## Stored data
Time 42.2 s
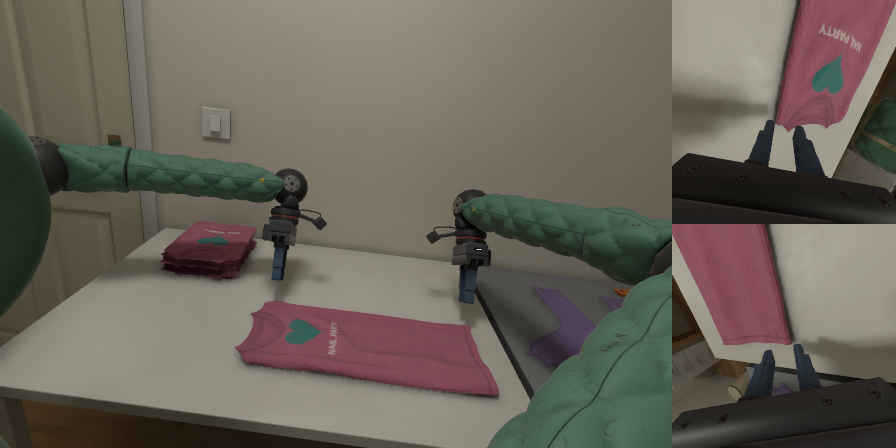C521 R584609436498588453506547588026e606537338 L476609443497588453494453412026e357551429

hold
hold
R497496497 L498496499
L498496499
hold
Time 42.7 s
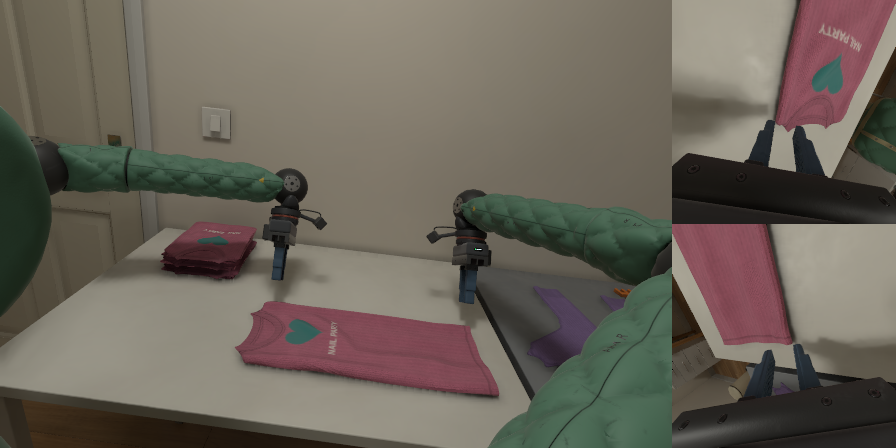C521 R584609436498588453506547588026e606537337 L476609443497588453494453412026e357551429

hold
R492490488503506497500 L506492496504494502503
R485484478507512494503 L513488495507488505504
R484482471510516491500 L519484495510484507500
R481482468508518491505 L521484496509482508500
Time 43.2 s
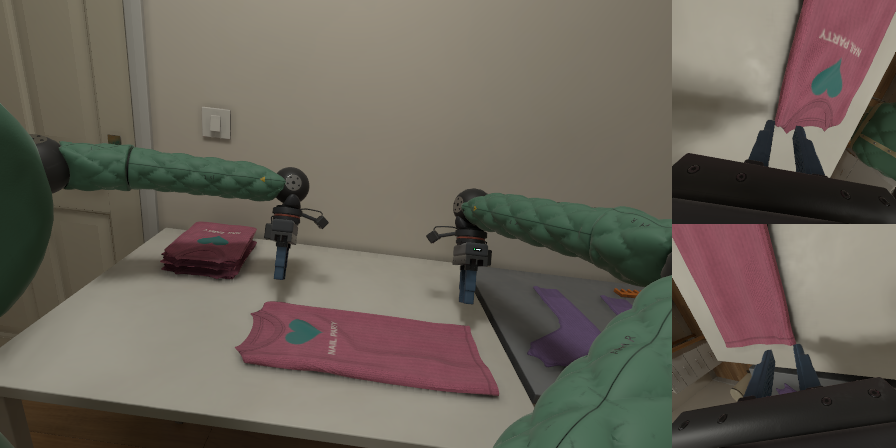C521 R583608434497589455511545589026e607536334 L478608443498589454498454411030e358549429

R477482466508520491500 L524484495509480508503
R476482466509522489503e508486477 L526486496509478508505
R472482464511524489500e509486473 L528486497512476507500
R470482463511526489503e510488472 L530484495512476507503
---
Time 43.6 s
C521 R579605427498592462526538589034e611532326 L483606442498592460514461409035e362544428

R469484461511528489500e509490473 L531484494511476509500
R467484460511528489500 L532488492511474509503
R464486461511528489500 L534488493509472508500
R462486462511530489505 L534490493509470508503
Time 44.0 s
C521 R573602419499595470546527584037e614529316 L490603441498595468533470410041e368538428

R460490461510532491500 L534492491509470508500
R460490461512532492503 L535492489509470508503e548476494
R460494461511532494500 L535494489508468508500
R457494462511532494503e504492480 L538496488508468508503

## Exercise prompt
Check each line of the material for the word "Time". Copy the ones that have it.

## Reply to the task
Time 42.2 s
Time 42.7 s
Time 43.2 s
Time 43.6 s
Time 44.0 s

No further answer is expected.